Beirut: Continuing his vocal opposition to any accommodation with Hezbollah, Ashraf Rifi — Lebanon’s former head of the Internal Security Forces (ISF) and former Minister of Justice — told Kuwait’s Al Qabas daily that his former allies in the Future Movement and the moribund March 14 coalition “bowed to Hezbollah.”

In what was a dramatic accusation, Rifi declared “the party has 17 [out of 30] ministers in this government [led by Prime Minister Saad Hariri] and this is a major national crime against the cause,” which implied that except for Future (7), Lebanese Forces (3), Progressive Socialist Party (2) and a sole independent minister, all of the others — those that belonged to the Free Patriotic Movement (8), Amal (3), Hezbollah (2), and one each for the Tashnag Party, the Marada Movement, the Lebanese Democratic Party and the Syrian National Socialist Party — were beholden to Hezbollah.

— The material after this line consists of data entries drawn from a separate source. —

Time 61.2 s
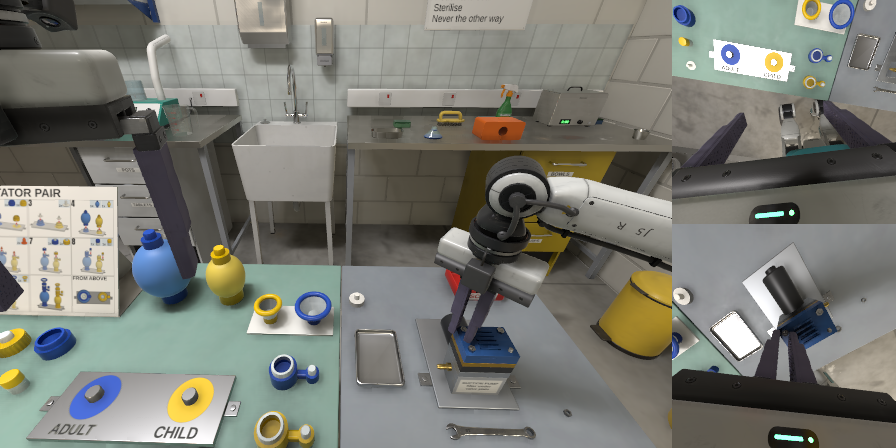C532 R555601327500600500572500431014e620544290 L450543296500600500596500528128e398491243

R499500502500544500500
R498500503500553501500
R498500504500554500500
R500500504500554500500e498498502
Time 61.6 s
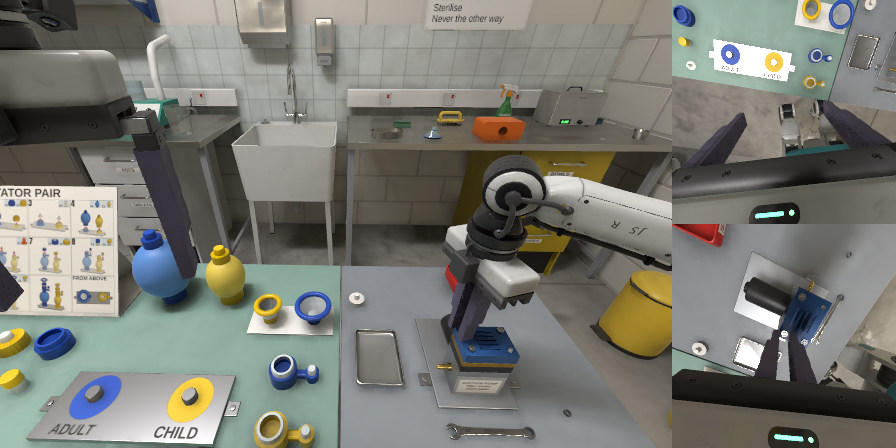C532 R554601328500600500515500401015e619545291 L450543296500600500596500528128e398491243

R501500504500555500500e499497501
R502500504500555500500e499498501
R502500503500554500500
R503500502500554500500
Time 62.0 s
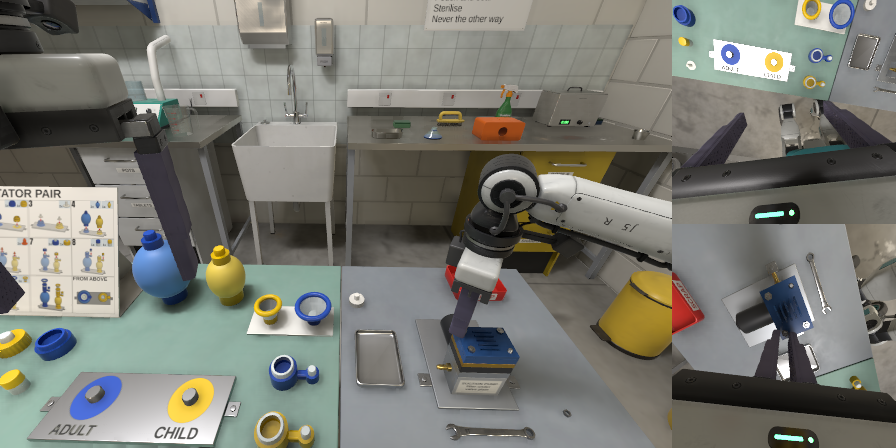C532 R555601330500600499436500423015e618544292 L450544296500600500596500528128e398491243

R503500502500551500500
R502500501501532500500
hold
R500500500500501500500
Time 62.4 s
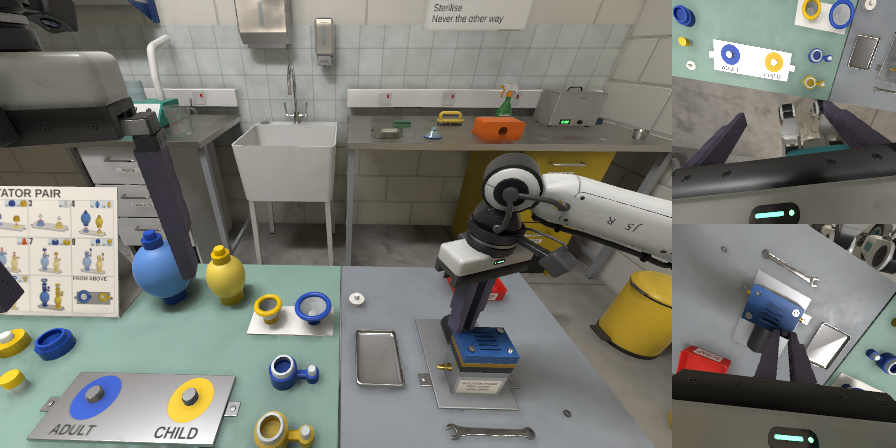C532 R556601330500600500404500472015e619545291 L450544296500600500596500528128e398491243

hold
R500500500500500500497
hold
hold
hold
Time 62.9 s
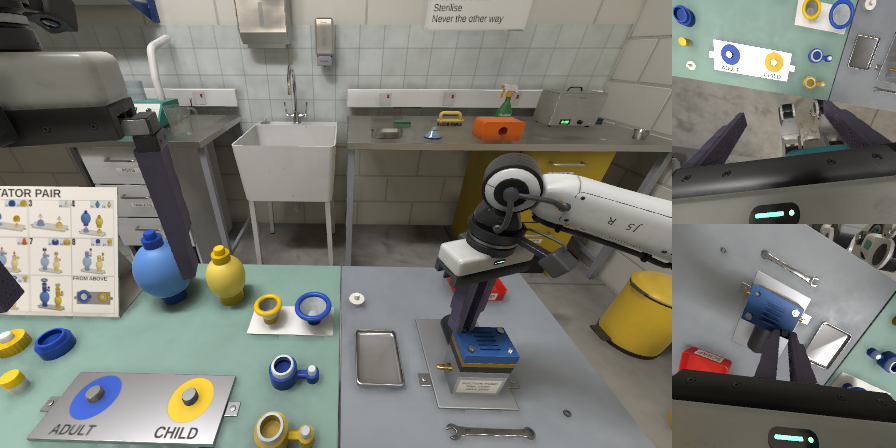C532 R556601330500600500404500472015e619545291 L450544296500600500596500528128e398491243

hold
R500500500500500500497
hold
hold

Rifi accused his erstwhile Future allies, declaring: “Corrupts cannot build a state and those who surrender cannot build a state. We are against corruption and surrender,” adding that it was better to remain principled than to kowtow to pragmatism.

In what was a direct attack against Hariri, a potential rival in the upcoming parliamentary elections, Rifi stated that pragmatists “might cooperate with the occupier in a certain period while principled individuals shun any post or personal gains,” concluding with an open declaration of war: “the approach of pragmatism sometimes leads to high treason.”

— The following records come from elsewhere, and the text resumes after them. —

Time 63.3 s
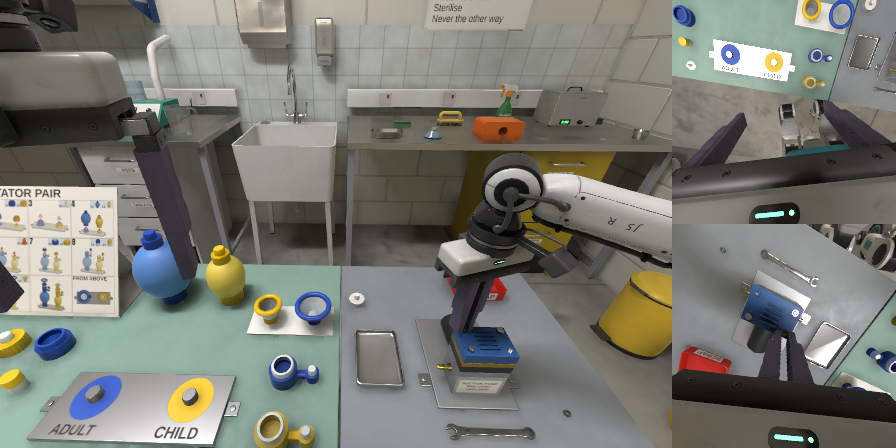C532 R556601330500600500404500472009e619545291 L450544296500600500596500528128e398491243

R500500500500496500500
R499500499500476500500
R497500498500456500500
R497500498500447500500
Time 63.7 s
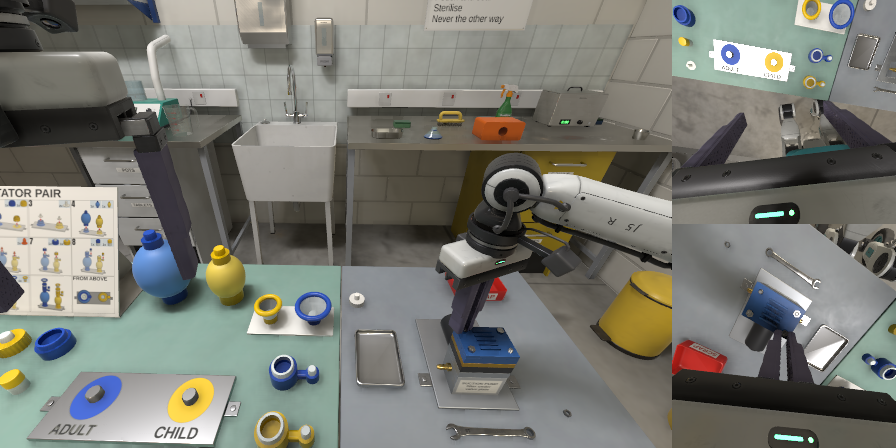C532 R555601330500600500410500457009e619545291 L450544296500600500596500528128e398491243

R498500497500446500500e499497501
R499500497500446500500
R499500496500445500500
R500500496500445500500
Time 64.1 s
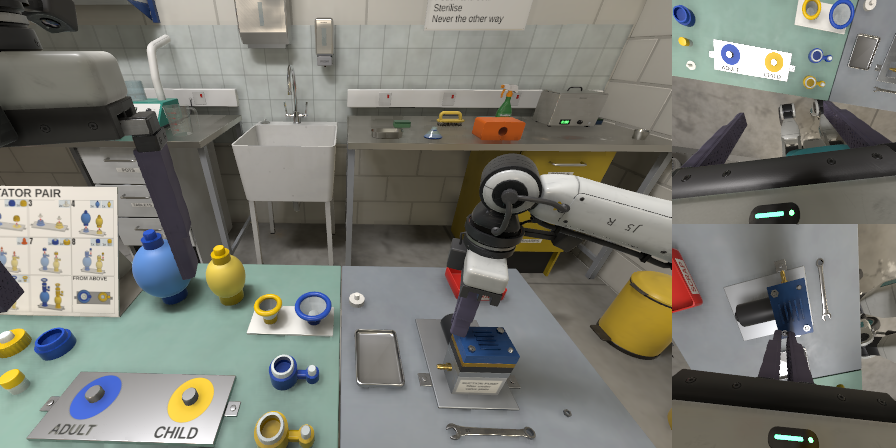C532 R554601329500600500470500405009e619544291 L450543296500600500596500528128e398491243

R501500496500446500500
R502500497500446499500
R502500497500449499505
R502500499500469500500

The increasingly popular Rifi announced that he would be a candidate in the next elections as he anticipated to field candidates in Tripoli, Minieh, Dinniyeh, Akkar, central and western Bekaa, Iqlim Al Kharroub and Beirut’s second and third electoral regions. These are all Future strongholds where Sunni constituents lead.

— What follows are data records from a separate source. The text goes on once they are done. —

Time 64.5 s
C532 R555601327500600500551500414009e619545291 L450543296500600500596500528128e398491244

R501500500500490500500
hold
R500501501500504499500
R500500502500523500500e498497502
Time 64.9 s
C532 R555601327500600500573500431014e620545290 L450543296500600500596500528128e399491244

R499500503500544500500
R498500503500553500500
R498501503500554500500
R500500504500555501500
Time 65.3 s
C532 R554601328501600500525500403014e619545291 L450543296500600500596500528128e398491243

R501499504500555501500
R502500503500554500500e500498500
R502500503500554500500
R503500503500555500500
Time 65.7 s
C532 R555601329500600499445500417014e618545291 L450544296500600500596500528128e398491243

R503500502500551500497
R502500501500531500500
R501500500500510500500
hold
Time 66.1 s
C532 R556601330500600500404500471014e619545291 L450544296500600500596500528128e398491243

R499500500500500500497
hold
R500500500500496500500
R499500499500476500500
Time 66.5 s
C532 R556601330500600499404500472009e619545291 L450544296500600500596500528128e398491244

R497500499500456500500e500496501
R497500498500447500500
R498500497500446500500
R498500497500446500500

“We will not engage in Sidon’s electoral battle out of respect for Bahia Hariri and Fouad Saniora,” two leading Sunni parliamentarians, Rifi added, but vowed to fight for all other seats.

Unabashed, he affirmed that his contenders “will not allow a win for any of Hezbollah’s candidates in [these] electoral strongholds,” underscoring that the party’s military might did not scare him. “Hezbollah cannot overlook or eliminate me, even if it possesses 200,000 rockets,” he hammered, because he insisted that he was “not engaged in a military confrontation.”

Far more important, and perhaps for the first time uttered by a leading Sunni figure, Rifi clarified that Sunnis and Shiites “are equal demographically and ... present on the same land.”